Page 55 of The Rebel

He’s not a keeper.

Then again, he never professed to be. He warned me right from the start and I agreed because I couldn’t keep my hands off him. More fool me for expecting things he was never willing to give.

‘I am in charge, so what can I help you with?’

I place my laptop on the desk, flip open the cover, and type in my password, before sliding the paperwork out of my bag. ‘The campaign is ready to go live but I need final approval and only the client can do that.’

Kevin stares at the screen for an eternity before shaking his head. ‘I’m sorry, I can’t approve this.’

WTF? I’ve put in countless hours of work on this project, it’s the best work I’ve ever done, and I need to see it through to the end. It can’t stall now.

‘What do you mean?’

Kevin closes down my screen. ‘What I mean is, even though I’m the new general manager, I can’t give final approval on a project that is essentially Hart’s baby. He needs to approve this, not me.’

He’s looking way too smug and for a moment I wonder if this is some lame ploy to push us together.

‘But I need his physical signature on the paperwork.’

‘Then I really think you should get his approval in person.’

And I really think Chris Hemsworth should be my personal butler for a week. Neither is going to happen.

But I ask the question regardless. ‘Why?’

‘Because if you give up on him now you’ll be yet another in a long line of people who’ve given up on him and we both know you’re not a quitter. If you were, you would’ve already left the island the first time he tried to push you away.’

I gape, stunned by his insight.

It shifts the cogs in my head…is that why Hart left, so he could leave first? Does he feel something too? Has this been more than a fling? And the biggie, what will happen if I do as Kevin suggests?

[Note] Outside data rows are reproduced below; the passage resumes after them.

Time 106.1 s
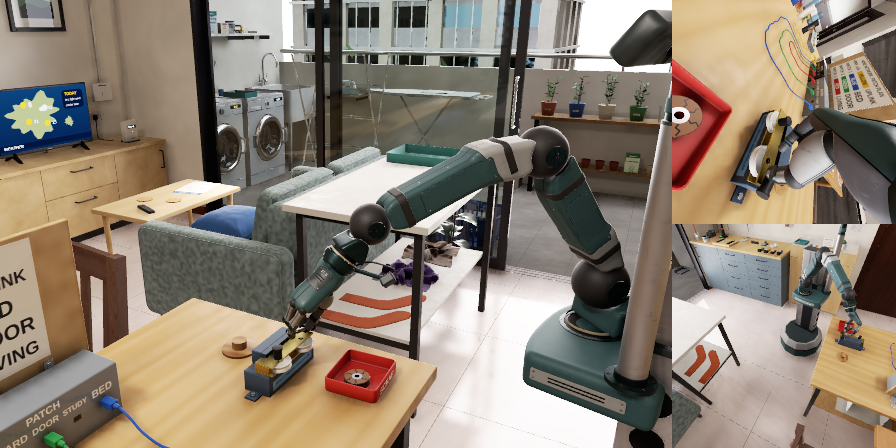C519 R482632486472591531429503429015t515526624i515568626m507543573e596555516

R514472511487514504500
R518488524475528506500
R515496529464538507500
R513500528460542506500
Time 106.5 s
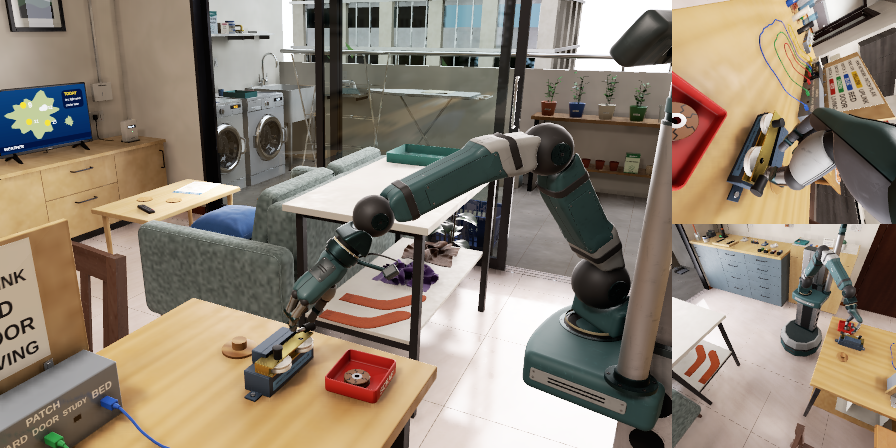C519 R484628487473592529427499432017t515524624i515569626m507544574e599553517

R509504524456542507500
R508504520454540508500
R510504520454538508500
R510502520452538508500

I’ve already put myself out there for a guy before. I followed Casper: to a new suburb, to a new house, to a new life. I was the perfect fiancée; and he crapped on my dreams regardless.

He took what I gave and more, with no regard for what I really wanted. And when I tried to articulate my dreams, my needs, he laughed in my face.

My folks are wrong. I didn’t quit on Casper, I made a calculated choice for self-preservation. I should do the same now.

Going after Hart isn’t a smart move. He’s emotionally closed-off and I don’t have the energy to make a guy like me. Been there, done that, had the three-carat whopper to prove it.

I can’t do it again: risk losing another piece of myself. Especially not with a guy who’s already made it more than clear he doesn’t want me. I’m many things, but a masochist isn’t one of them.

I’ve always done the right thing my entire life. My parents relied on me to set a good example for my two younger sisters. My sisters used me as a buffer between their antics and my folks. Casper must’ve taken one look at me and thought, ‘perfect trophy wife’ he could easily control and jerk around.

Being perfect isn’t always a good thing, but isn’t that what my fling with Hart was all about? A long-overdue, much-needed shot at being bad?

Following him would be beyond pathetic.

I can’t do it.

But if what Kevin says is true, am I willing to fall into Hart’s stereotype, that I’ll leave him like all the rest?

I flung his abandonment issues in his face as a way to shake things up, to get him to admit the truth: that he’s emotionally repressed and too damn scared to take a risk on us. Then I envisaged reassuring him and professing my feelings and…who knows after that?

But he didn’t give me a chance. He shut me down and now he’s shut me out by leaving, ensuring we’re over.

What if I prove to him we’re not by showing him I won’t quit on us?

‘You’re a smart girl, Daisy. You’ll do what’s right, for both of you.’ Kevin makes a grand show of glancing at his watch. ‘Now, if you don’t mind, the new general manager has some other tasks to approve.’